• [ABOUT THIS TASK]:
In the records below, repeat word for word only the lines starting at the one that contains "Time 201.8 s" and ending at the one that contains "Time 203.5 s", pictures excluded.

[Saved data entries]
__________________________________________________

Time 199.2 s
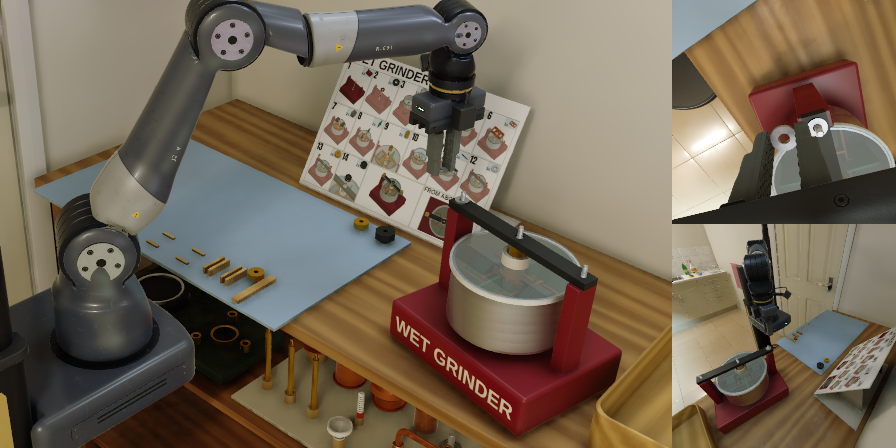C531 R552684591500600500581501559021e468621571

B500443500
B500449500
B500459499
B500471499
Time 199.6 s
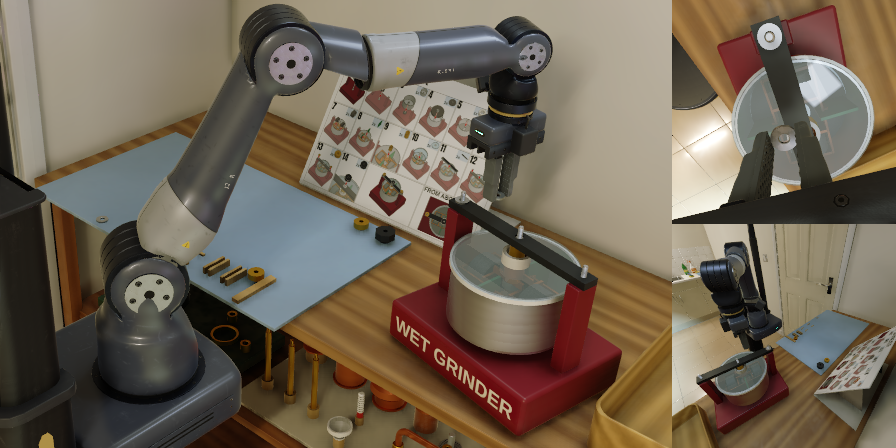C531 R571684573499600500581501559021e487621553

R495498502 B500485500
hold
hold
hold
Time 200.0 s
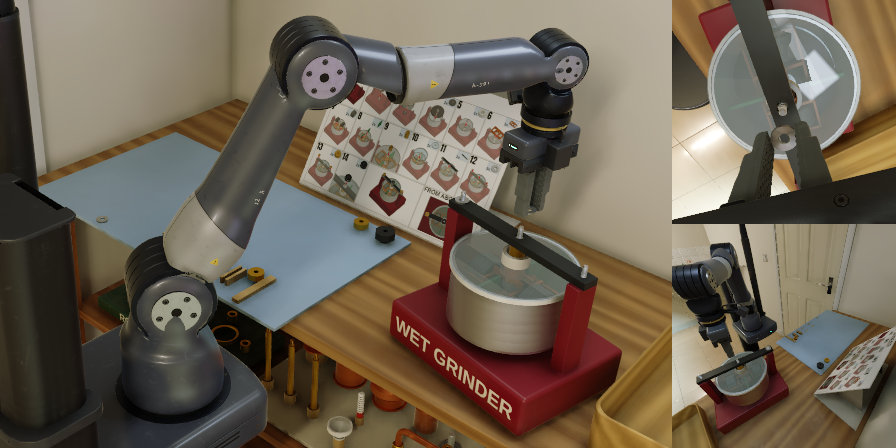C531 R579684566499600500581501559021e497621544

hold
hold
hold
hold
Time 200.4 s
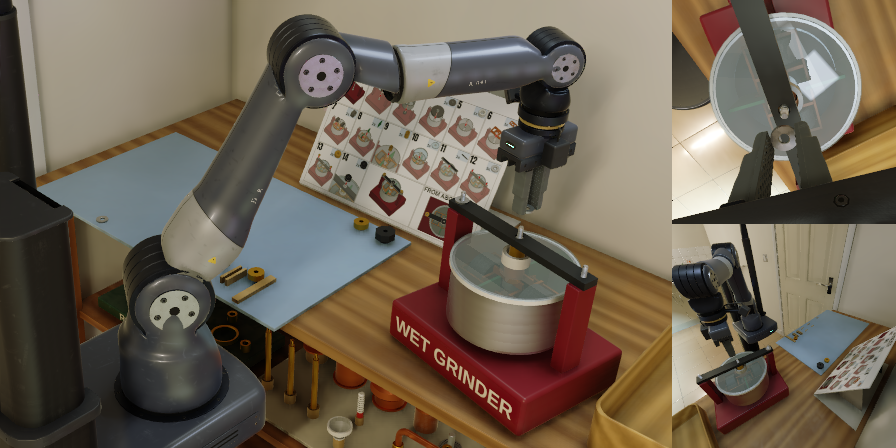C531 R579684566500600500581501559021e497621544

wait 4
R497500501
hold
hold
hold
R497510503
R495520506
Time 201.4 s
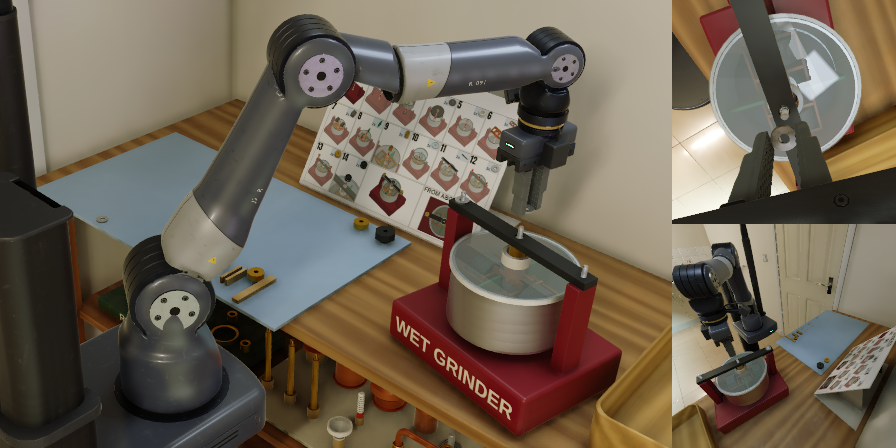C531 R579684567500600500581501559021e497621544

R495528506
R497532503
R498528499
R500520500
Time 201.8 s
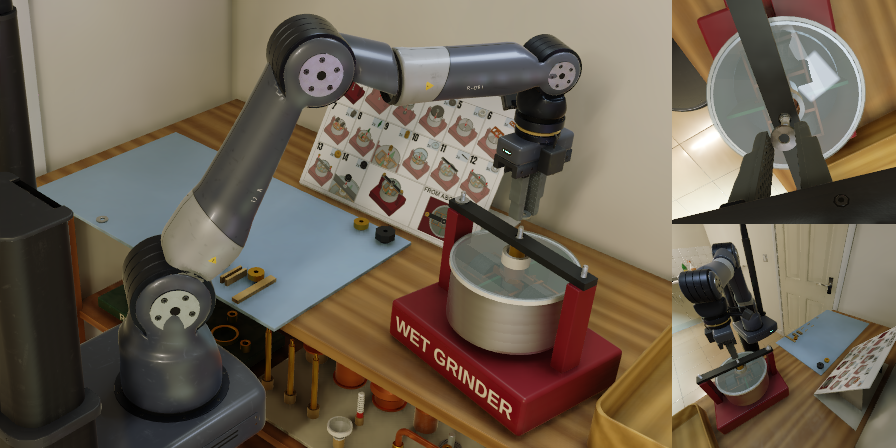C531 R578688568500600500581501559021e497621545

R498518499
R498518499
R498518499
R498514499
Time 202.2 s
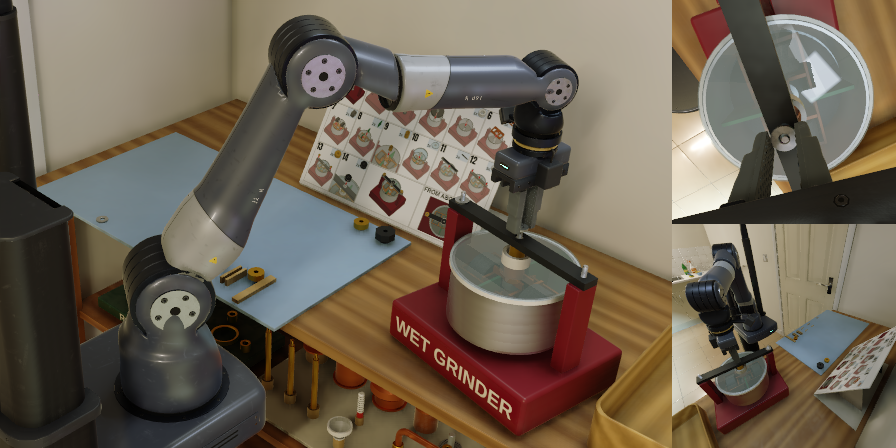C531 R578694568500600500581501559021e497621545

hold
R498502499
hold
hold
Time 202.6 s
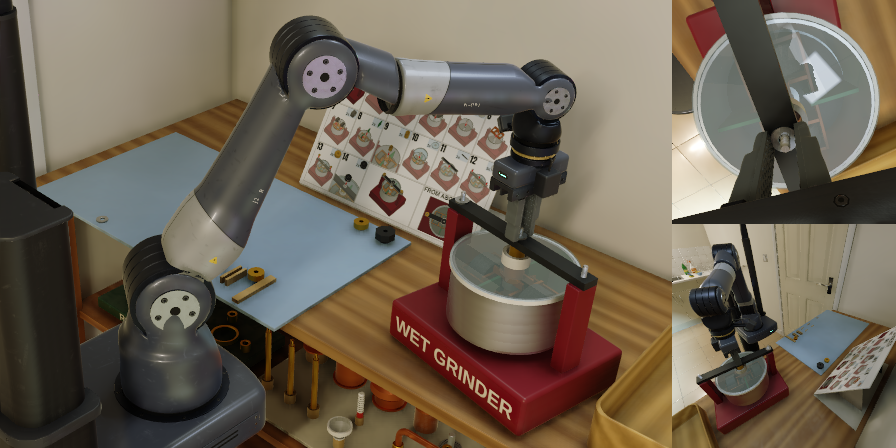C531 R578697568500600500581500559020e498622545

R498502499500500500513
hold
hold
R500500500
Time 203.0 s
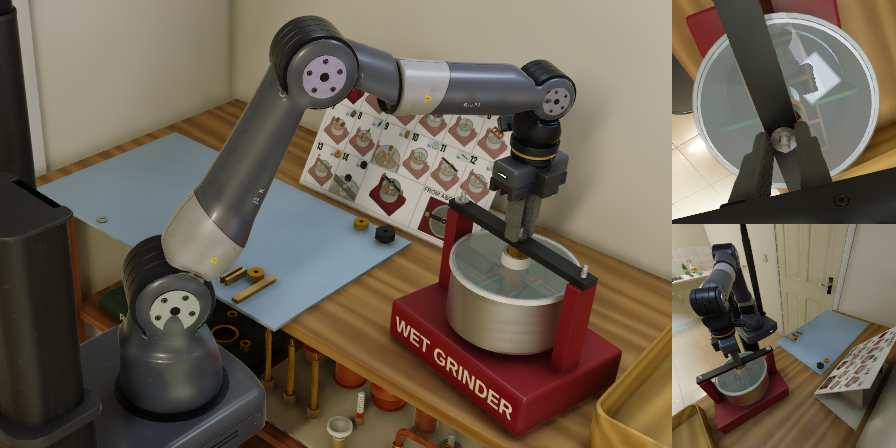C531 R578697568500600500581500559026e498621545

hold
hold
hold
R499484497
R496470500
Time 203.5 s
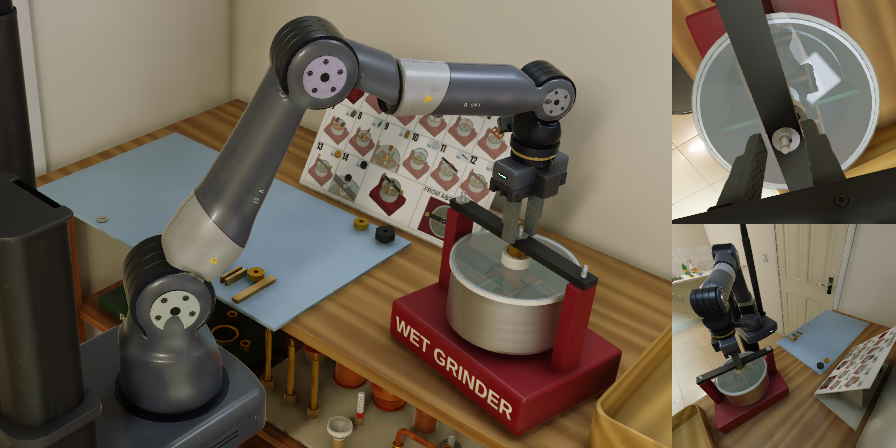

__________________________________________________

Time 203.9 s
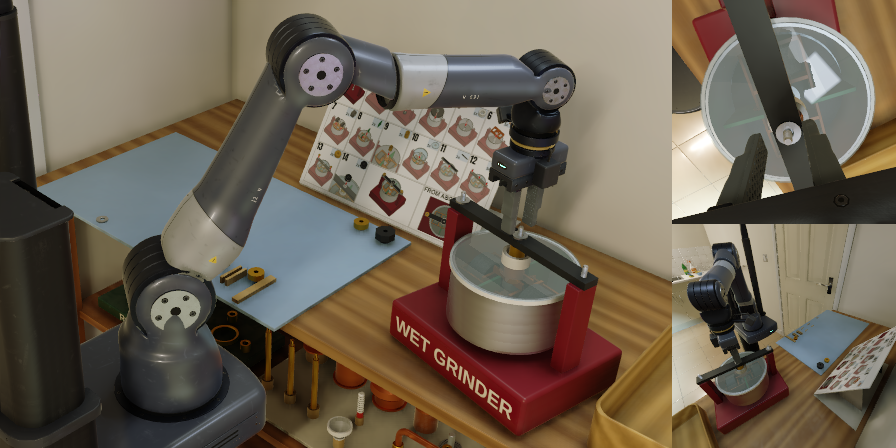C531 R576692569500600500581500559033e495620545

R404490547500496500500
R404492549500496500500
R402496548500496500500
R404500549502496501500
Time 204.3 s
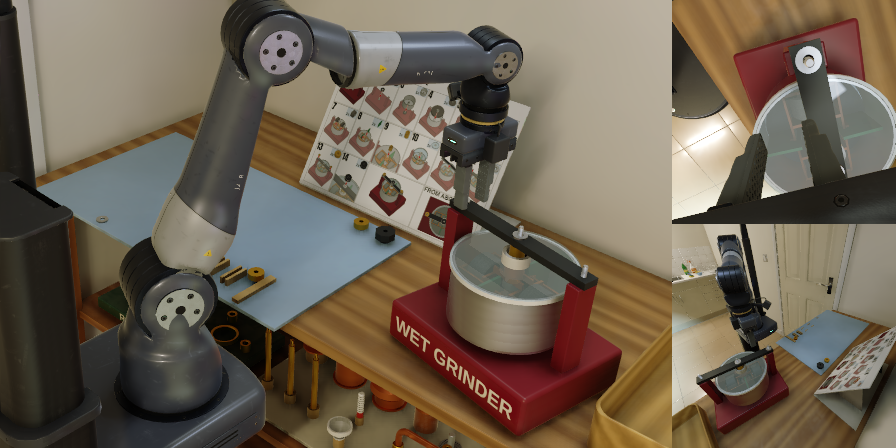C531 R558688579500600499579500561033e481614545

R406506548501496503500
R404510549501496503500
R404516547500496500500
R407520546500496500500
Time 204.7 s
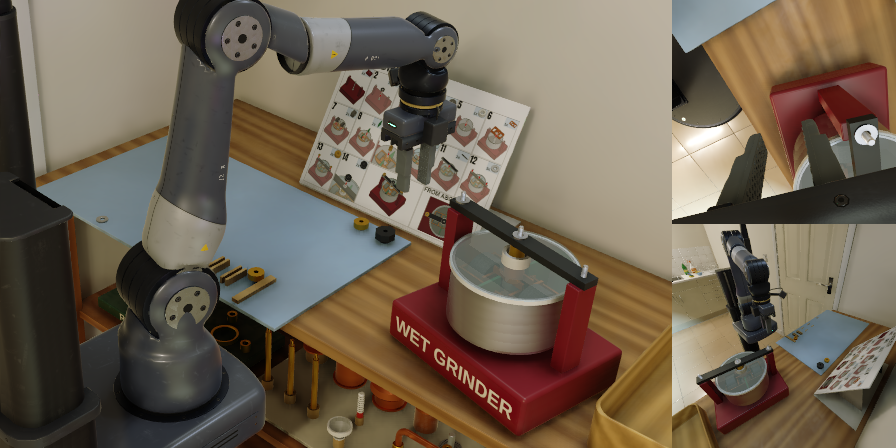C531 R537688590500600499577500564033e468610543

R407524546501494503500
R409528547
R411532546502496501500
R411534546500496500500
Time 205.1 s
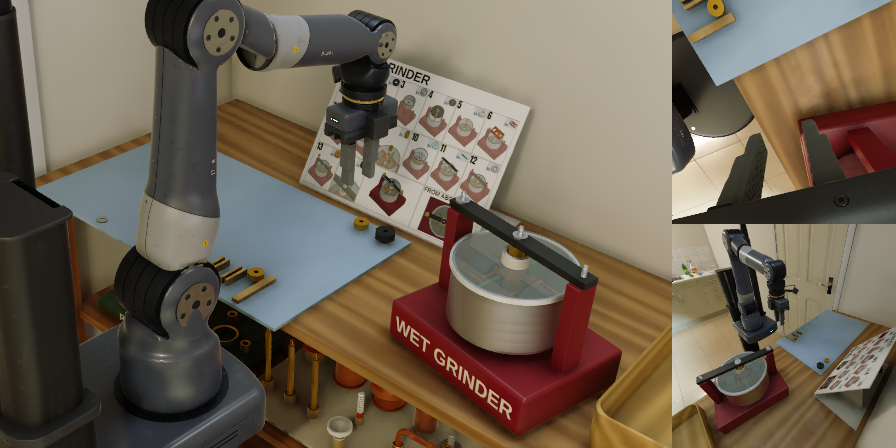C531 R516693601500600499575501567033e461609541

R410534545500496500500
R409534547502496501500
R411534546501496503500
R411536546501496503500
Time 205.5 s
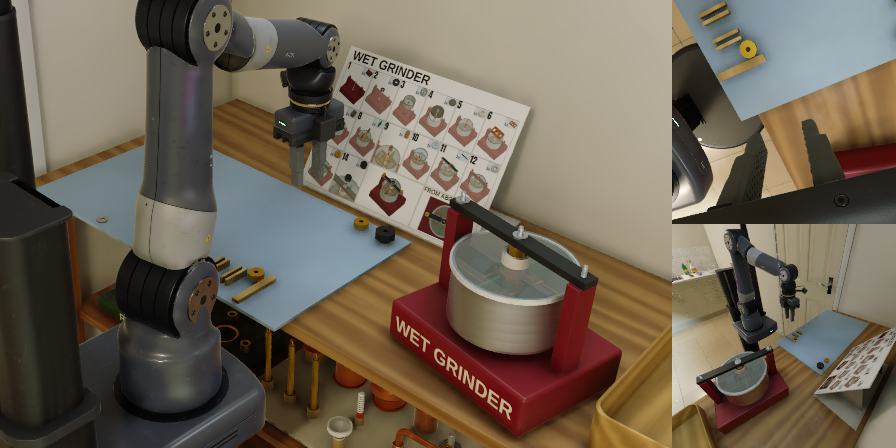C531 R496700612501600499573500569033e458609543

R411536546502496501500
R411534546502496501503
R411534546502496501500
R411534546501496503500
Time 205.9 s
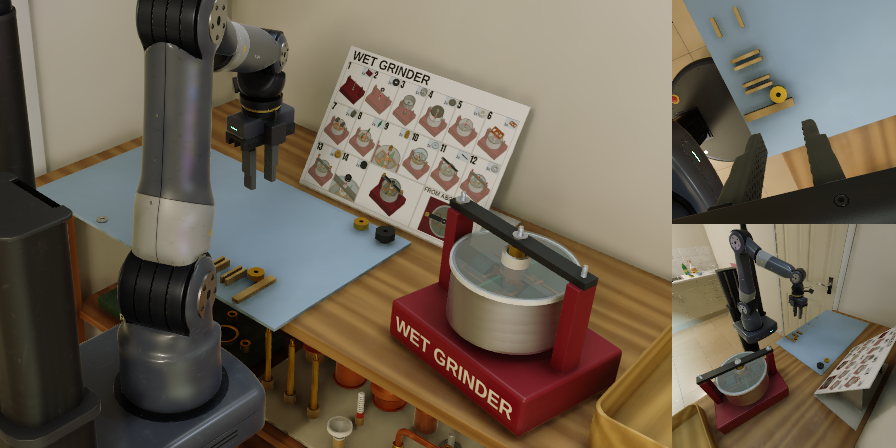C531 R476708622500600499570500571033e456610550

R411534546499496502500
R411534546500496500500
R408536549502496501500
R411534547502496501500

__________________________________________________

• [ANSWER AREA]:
Time 201.8 s
C531 R578688568500600500581501559021e497621545

R498518499
R498518499
R498518499
R498514499
Time 202.2 s
C531 R578694568500600500581501559021e497621545

hold
R498502499
hold
hold
Time 202.6 s
C531 R578697568500600500581500559020e498622545

R498502499500500500513
hold
hold
R500500500
Time 203.0 s
C531 R578697568500600500581500559026e498621545

hold
hold
hold
R499484497
R496470500
Time 203.5 s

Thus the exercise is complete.